There’s something about marriage that I don’t think we’ve gotten yet. We hear this term “oneness” and we I think we get the visual of “becoming one flesh,” at least on the physical level. But I think we’ve got to take it a whole lot further.
There’s something about “oneness” that involves taking every last part of that other person—even the ugly parts and the irritating mannerisms and the weaknesses—and embracing it ALL. Not just accepting it but actually allowing all of it to become part of YOU. Because now you and that other person are “one flesh.”
I think sometimes we recognize the things in our “other half” that we respect and admire, and we are willing to, to some extent, accept those characteristics as part of this new One we are creating.

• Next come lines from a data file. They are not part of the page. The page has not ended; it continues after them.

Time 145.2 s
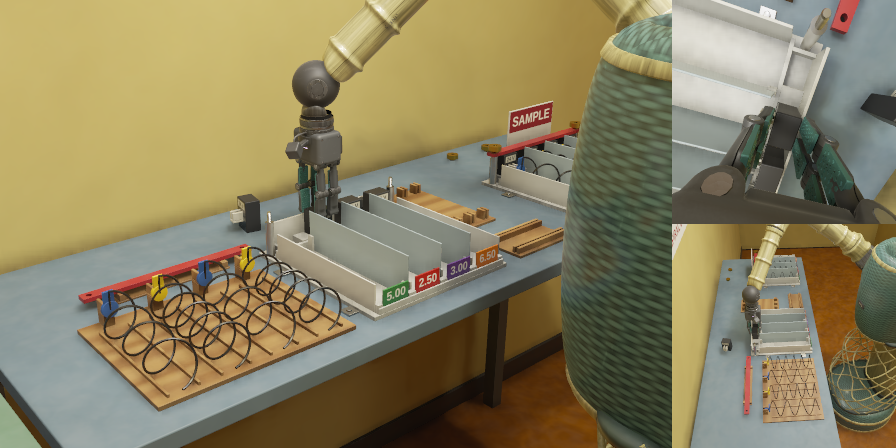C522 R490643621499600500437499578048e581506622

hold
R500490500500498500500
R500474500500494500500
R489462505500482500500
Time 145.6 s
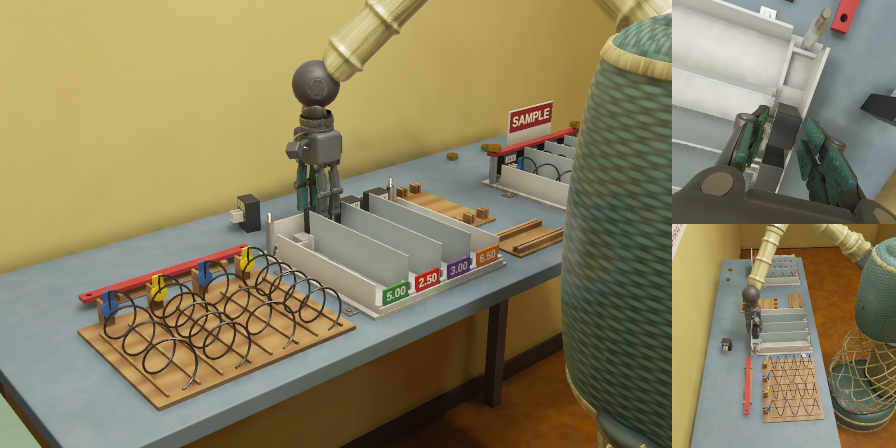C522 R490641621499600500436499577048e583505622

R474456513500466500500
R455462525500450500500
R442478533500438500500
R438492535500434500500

But we’d rather leave the nasty bits off to the side. So the broken parts, the moodiness, the selfishness, the weakness . . . those things are not going to be included in the coupled version of you.
There is a tremendous flaw in this thinking. Firstly, you can’t separate a person from himself or herself. Ultimately, we each have one soul. So we may be dissociated or broken inside, but we can’t simply cut those parts of our psyche off and carry on as half-souls. We are permanently connected to all of it.

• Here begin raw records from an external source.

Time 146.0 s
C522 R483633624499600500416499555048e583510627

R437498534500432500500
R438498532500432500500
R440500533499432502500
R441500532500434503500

It’s the same with our soul-mate. We can’t just marry the part that we like and keep the rest at a distance. It just won’t work. We have to take all of it in.

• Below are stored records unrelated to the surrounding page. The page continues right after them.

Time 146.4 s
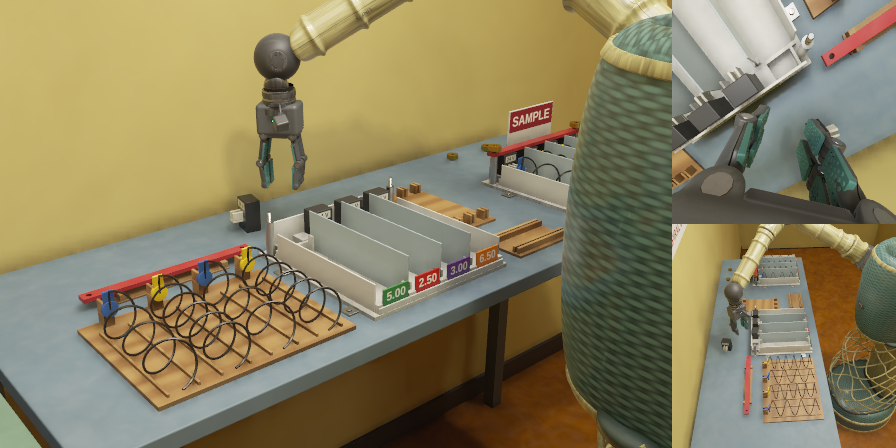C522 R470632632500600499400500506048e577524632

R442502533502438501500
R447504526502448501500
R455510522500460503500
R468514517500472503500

The beauty of marriage is that my strengths will compensate for his weaknesses, and his strengths will compensate for mine. I can also teach him how to work through faulty reasoning and behaviour just as he teaches me to do the same. But, at the end of the day, as you’re lying there in bed, watching your partner sleep, you can’t disengage from everything you haven’t been able to “fix.” You’ve got to let every last ounce of it become a part of the new you.
I believe a husband and wife can become a complete picture—a reflection—of who God is. I believe that, if we truly became one, we would become a more perfect reflection of Him to the rest of the world. Because He created each of us in His own image, and each one of us is uniquely different. I know it’s not a popular idea these days, but males and females are different. I don’t think girls can do anything boys can do, and vice versa. I think there are certain strengths each gender has that are unique. I think the Creator planned it that way.
Some of us will live out our lives pursuing our dreams on our own. We will grow in intimacy with God and we will experience Him and channel His love to others all on our own.
Others will be presented with an opportunity to join with another soul. When that happens, I believe there is a powerful possibility—an almost untapped potential—to truly become one and to usher His love and His purpose to the world in a way that is much more impacting than if each of us did it on our own.
I think it’s one of the reasons that marriage has been so violently and completely opposed by the enemy of our souls.
One last thought. Just like everyone else on the planet, I have had my share of grief. I have mannerisms I wish I didn’t have, and I have ugliness that I try to keep at bay most of the time. It’s really just pain that part of me believes will never be understood. My husband’s willingness to embrace me—to absorb even that junk—into us, is the kind of courage that I think will actually end up healing me. It’s that powerful. And I think it’s what the Maker intended all along.